The RDF graph

First things first, the Resource Description Framework (RDF), is a W3C recommendation since 2003, with an update to version 1.1 in 2014. Its purpose is to achieve what the Web has enabled for documents, but this time with data. Since the dawn of the Web, one of its main strength is to enable users to interlink documents easily, building browsing paths for the Web users. One Web page can be the starting point to an infinity of other Web pages. With RDF, it's the same, but with data.

What is a graph?

A graph is a structure in which each node can be related to an infinity of other nodes. Without further ado, let's see what our family data looks like as a graph (not RDF yet):

The graph of the Landais-Todorov family

This graph doesn't represent all the data, but it shows the key features of a graph model: each node can be linked directly to an infinity of other nodes via unidirectional relations. For instance, if we were interested in uncle/nephew relationships and would like to have a more direct connection, we could perfectly link Boris to Isaac and Salomé with an hasUncle property, without affecting the rest of the graph. The data model is not limiting.

Another way to represent a graph is write the triples that compose it. A triple is a statement compose of a subject, a property (or predicate) and an object.

Subject	Predicate	Object
Olga	isInLoveWith	Eric
Boris	hasSister	Olga
Salomé	hasBrother	Isaac
...	...	...

From a graph to an RDF graph

RDF is a standard that is used to represent data as a graph, but it also includes a vocabulary to semantically describe the things depicted by the graph. First, let's add a pinch of RDF and semantics on our family graph:

The RDF graph of the Landais-Todorov family

Subject	Predicate	Object
http://elandais.fr/eric	http://xmlns.com/foaf/0.1/givenName	"Eric"
http://elandais.fr/eric	http://example.com/isInLoveWith	http://elandais.fr/olga
http://elandais.fr/salomé	http://www.w3.org/1999/02/22-rdf-syntax-ns#type	http://example.com/Female
...	...	...

Same triples but in the standard Turtle syntax, the most common and convenient way to write RDF by hand:

@prefix rdf: <http://www.w3.org/1999/02/22-rdf-syntax-ns#> .
@prefix foaf: <http://xmlns.com/foaf/> .
@prefix ex: <http://example.com/family/> .

<http://elandais.fr/eric> foaf:givenName "Eric" ;
	ex:isInLoveWith <http://elandais.fr/olga> .
<http://elandais.fr/salomé> rdf:type ex:Female .
...

I have added a lot of new stuff, so I think the best way to explain with clarity is to explain the changes one by one.
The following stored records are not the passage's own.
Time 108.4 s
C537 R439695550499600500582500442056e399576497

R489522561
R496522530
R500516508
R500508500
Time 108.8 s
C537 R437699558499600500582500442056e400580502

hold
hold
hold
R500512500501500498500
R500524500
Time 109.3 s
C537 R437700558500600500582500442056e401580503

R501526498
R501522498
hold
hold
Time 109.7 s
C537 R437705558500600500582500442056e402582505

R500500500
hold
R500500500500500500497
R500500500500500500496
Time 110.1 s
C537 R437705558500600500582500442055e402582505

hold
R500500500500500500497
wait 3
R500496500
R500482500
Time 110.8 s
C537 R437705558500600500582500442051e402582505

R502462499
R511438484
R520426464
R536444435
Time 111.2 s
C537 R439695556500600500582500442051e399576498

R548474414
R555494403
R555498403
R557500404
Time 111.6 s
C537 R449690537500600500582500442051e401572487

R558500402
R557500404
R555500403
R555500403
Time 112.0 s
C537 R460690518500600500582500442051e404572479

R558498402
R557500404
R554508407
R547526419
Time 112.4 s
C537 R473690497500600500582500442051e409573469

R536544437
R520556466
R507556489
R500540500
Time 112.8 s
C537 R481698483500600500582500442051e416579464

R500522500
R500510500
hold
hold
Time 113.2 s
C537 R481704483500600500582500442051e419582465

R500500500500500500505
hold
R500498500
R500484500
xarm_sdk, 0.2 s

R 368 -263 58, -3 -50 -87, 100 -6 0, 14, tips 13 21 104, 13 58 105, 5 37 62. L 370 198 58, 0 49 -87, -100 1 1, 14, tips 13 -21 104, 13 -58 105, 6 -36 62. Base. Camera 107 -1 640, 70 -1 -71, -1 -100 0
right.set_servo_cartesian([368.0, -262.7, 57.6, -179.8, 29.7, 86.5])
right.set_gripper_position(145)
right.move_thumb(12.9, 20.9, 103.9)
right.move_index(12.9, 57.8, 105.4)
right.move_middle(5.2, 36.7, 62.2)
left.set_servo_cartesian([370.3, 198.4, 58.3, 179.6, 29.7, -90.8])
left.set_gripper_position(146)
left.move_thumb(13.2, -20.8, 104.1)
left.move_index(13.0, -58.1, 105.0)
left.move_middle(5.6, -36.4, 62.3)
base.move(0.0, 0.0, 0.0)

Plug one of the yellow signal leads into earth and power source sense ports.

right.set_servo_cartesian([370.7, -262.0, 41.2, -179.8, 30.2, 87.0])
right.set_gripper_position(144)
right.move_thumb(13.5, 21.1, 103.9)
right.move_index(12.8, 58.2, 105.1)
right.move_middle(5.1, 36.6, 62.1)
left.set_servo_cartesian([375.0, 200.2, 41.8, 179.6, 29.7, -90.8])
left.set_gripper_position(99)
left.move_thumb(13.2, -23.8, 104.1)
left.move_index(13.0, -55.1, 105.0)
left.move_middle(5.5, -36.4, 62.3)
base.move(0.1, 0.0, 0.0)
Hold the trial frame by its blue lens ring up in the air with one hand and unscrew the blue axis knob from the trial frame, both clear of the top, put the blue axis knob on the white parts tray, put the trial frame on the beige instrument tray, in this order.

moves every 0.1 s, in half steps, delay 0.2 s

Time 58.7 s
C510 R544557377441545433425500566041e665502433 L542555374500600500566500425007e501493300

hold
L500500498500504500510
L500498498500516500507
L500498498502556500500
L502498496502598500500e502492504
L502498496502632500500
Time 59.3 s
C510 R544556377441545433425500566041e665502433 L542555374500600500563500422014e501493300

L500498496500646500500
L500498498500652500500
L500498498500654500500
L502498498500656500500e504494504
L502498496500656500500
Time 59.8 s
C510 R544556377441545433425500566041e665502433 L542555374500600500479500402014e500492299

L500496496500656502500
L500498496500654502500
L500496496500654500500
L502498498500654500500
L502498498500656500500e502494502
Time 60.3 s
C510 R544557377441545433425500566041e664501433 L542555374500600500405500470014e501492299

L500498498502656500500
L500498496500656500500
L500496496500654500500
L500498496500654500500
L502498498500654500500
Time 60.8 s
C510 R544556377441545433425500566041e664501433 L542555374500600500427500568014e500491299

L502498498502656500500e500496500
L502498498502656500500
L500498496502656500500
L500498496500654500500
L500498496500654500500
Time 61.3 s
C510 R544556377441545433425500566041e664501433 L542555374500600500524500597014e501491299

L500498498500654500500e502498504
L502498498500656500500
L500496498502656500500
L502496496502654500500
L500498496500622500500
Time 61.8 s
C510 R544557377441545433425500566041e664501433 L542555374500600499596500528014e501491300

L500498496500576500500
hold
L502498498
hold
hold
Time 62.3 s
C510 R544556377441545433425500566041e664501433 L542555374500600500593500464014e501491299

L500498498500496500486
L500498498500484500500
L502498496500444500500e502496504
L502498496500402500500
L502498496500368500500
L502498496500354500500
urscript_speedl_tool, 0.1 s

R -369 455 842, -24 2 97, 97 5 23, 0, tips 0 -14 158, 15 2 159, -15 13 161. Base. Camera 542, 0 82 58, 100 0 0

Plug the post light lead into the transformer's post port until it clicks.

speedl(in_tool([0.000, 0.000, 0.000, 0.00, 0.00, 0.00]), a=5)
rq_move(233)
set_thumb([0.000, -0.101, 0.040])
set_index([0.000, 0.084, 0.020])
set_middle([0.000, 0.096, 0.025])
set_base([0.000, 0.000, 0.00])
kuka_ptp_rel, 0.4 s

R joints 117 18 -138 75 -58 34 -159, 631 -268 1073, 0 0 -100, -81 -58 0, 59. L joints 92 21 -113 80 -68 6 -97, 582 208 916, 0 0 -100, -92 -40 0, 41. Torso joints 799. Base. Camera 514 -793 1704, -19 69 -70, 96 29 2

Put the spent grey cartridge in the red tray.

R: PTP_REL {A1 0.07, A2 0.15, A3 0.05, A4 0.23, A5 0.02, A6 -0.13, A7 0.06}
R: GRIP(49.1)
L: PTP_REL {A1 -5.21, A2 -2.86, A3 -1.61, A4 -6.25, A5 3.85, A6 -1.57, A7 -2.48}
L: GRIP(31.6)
What are the xx: prefixes?

If you are familiar with XML namespaces, this is roughly the same in RDF. The prefixes are a shortcut, as everything in RDF is identified with a URL. This way when you type information you don't need to always write the full URI, you only need to declare the prefixes at the beginning of your file. For instance, foaf:age is actually http://xmlns.com/foaf/0.1/age, which is a link to the specifications of the Friend Of A Friend vocabulary. This system is very convenient as it enables anyone to create an age property as long as they have control over an Internet domain.

For instance, I could create the property http://colin.maudry.com/properties#age. I haven't created a property for the age of a person, but I have created the DITA ontology, that resides in http://colin.maudry.com/ontologies/dita#, and for which the recommended prefix is dita:.

I also could have used ex:age, but FOAF is a very popular vocabulary on the Semantic Web to describe people, and is consequently very well understood by people and software that deal with RDF.

I see URLs instead of people's names

URIs (URL used as identifiers) are used to identify everything in RDF. They are very convenient because they rely on the Web technologies that ensure worldwide validity. If you own the domain yourname.net, you have the control over all the URIs that are based in this domain.

In our data, we see that the Landais family uses identifiers from the domain elandais.fr, because Eric Landais owns the domain. It is also possible to rely on an organization to create identifiers. For instance, I could use the URL of my About.me page to identify myself (http://about.me/ColinMaudry), since I have some control on what happens when you visit it.

The rectangles are strings, right?

They can be strings, but they can also be integers, dates, or a various range of types. They are groupped under the generic term "literal" and are the only nodes of an RDF graph that don't have a URI. Their specificity is that can only be the subject of a property, not the subject. They are consequently the extremities of a graph.

The graph looks quite messy...

That's what happens when you can link each nodes to any number of other nodes. This way of drawing graphs is only used for small graphs that are useful for future reference. For example, the DITA ontology has a graph representation drawn the same way. For small quantities of data you can view it as Turtle. Otherwise, you need to query it.